You can check the status of the service by using the following command. When Completed is returned, the custom foundation models are ready for use.
```
oc get watsonxaiifm -n ${PROJECT_CPD_INST_OPERANDS}
```

Creating a ConfigMap file

Create a ConfigMap file for the custom foundation model by copying the following template, and then replacing the variables in the template with the appropriate values for your foundation model. The following table lists the variables for you to replace in the template.
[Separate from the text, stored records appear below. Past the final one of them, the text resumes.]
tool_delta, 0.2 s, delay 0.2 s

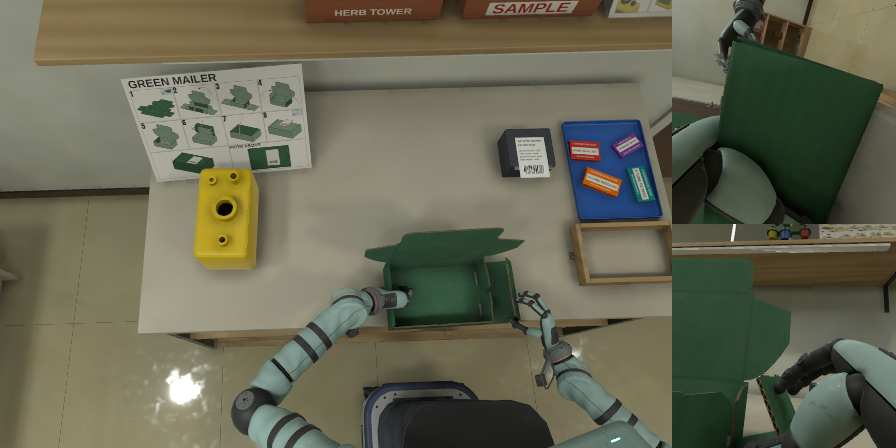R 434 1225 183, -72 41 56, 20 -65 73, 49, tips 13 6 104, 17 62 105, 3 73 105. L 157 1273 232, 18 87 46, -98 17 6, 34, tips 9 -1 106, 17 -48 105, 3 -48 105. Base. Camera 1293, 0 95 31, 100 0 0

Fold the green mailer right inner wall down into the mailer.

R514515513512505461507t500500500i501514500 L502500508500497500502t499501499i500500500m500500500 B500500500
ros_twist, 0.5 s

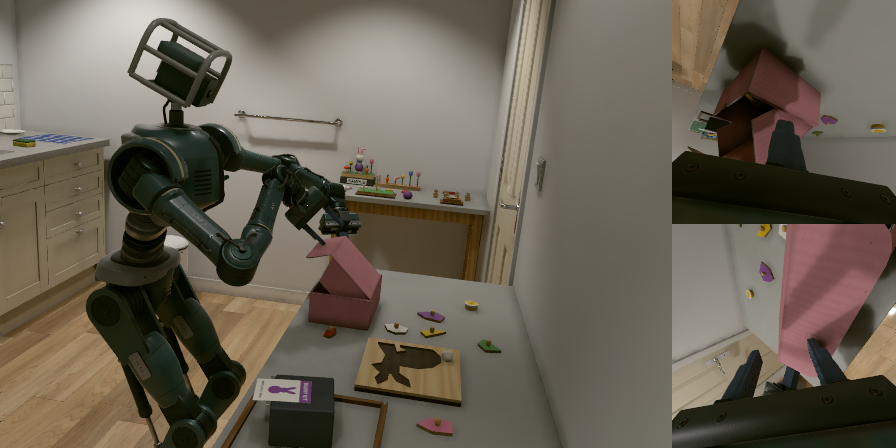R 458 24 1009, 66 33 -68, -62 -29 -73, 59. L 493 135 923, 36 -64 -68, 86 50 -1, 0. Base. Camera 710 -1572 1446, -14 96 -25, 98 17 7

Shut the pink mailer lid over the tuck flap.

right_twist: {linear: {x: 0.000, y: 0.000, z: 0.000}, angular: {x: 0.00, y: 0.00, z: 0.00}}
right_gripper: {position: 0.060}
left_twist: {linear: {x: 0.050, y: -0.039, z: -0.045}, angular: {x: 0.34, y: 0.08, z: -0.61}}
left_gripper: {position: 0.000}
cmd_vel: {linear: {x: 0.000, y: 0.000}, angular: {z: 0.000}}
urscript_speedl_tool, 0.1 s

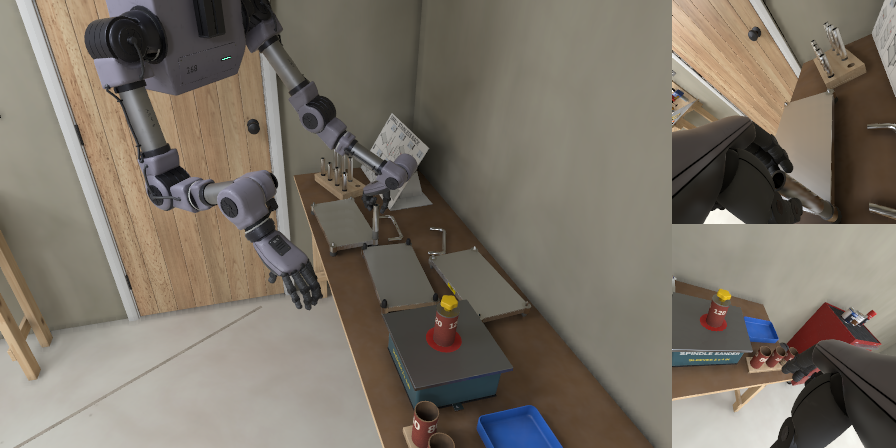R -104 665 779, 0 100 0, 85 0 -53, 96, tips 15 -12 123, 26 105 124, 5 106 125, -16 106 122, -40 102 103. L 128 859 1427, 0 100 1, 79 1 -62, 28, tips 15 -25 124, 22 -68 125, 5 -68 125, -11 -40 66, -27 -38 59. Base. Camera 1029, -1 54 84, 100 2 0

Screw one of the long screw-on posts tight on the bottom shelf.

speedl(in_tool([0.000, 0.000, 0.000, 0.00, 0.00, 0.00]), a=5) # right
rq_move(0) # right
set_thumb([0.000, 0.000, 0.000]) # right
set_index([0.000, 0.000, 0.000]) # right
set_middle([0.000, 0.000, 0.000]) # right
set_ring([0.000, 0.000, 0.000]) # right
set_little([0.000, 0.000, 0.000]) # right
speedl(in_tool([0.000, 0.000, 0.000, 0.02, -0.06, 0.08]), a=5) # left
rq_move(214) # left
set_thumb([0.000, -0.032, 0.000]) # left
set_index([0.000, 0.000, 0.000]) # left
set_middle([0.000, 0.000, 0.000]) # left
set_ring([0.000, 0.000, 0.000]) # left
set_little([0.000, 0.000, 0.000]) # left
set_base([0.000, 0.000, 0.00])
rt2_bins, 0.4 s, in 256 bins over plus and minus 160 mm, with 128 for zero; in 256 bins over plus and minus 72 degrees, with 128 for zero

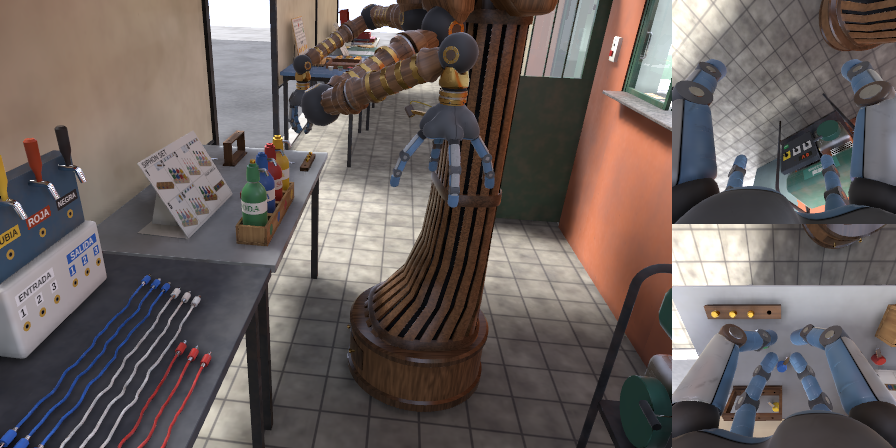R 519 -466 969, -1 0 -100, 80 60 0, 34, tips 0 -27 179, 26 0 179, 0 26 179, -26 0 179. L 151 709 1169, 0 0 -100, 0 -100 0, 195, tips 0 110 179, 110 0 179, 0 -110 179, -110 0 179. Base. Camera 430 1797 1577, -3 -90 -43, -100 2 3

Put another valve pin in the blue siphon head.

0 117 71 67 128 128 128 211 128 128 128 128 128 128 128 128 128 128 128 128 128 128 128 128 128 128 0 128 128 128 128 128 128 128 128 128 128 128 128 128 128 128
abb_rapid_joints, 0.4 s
ConfigMap field	Description
`metadata.name`	Model name with hyphens as delimiters. For example, if the model name is `tiiuae/falcon-7b`, specify `tiiuae-falcon-7b`.
`data.model.`	Model name with underscores as delimiters `<full_model_name>`. For example, if the model name is `tiiuae/falcon-7b`, specify `tiiuae_falcon_7b`.
`data.model.<full_model_name>.pvc_name`	Persistent volume claim where the model source files are stored. Use the `pvc_name` that you noted in an earlier step. For example, `tiiuae-falcon-7b-pvc`
`data.model.<full_model_name>.pvc_size`	Size of persistent volume claim where the model source files are stored. For example, `60Gi`.
`data.model.<full_model_name>.dir_name`	Directory where the model content is stored. This value matches the `MODEL_PATH` from the model download job. For example, `models--tiiuae-falcon-7b`
`data.model.<full_model_name>.storage_uri`	Universal resource identifier for the directory where the model source files are stored with the syntax `pvc://<pvc where model is downloaded>/`. For example, `pvc://tiiuae-falcon-7b-pvc/`.
`data.model.<full_model_name>.env.DTYPE_STR`	Data type of text strings that the model can process. For example, `float16`. For more information about supported values, see Global parameters for custom foundation models.
`data.model.<full_model_name>.annotations. productVersion`	The IBM watsonx.ai service operator version. For example, `9.1.0`. To get this value, use the following command: `oc get watsonxaiifm watsonxaiifm-cr -o jsonpath="{.spec.version}"`
`data.model.<full_model_name>.annotations.cloudpakInstanceId`	The IBM® Software Hub instance ID. For example, `b0871d64-ceae-47e9-b186-6e336deaf1f1`. To get this value, use the following command: `oc get cm product-configmap -o jsonpath="{.data.CLOUD_PAK_INSTANCE_ID}"`
`data.model.<full_model_name>.labels_syom.icpdsupport/module`	Model name with hyphens as delimiters. For example, if the model name is `tiiuae/falcon-7b`, specify `tiiuae-falcon-7b`
`data.model.<full_model_name>.labels_syom.app`	Model name with hyphens as delimiters and prefixed with `text-`. For example, if the model name is `tiiuae/falcon-7b`, specify `text-tiiuae-falcon-7b`.
`data.model.<full_model_name>.labels_syom.syom_model`	Model name with single hyphens as delimiters, except for the first delimiter, which uses two hyphens. For example, `tiiuae--falcon-7b`.
`data.model.<full_model_name>.wx_inference_proxy.`	Model ID (`<full/model_name>`). For example, `tiiuae/falcon-7b`
`data.model.<full_model_name>.wx_inference_proxy.<full/model_name>.label`	Model name without provider prefix. For example, `falcon-7b`.
`data.model.<full_model_name>.wx_inference_proxy.<full/model_name>.provider`	Model provider. For example, `tiiuae`
`data.model.<full_model_name>.wx_inference_proxy.<full/model_name>.short discription of model`	Short description of the model in less than 100 characters.
`data.model.<full_model_name>.wx_inference_proxy.<full/model_name>.long discription of model`	Long description of the model.
`data.model.<full_model_name>.wx_inference_proxy.<full/model_name>.min_shot_size`	min shot size
`data.model.<full_model_name>.wx_inference_proxy.<full/model_name>.tier`	Model tier.
`data.model.<full_model_name>.wx_inference_proxy.<full/model_name>.number_params`	Number of model parameters. For example, `7b`
`data.model.<full_model_name>.wx_inference_proxy.<full/model_name>.lifecycle.available.since_version`	The first IBM watsonx.ai service operator version in which the model was added. For examples, `9.1.0`.

For example ConfigMap, see Registering custom foundation models for global deployment.

What to do next

To test the custom foundation model that you added to a watsonx.ai lightweight engine installation, submit an inference request to the model programmatically. For more details, see Working with the watsonx.ai lightweight engine.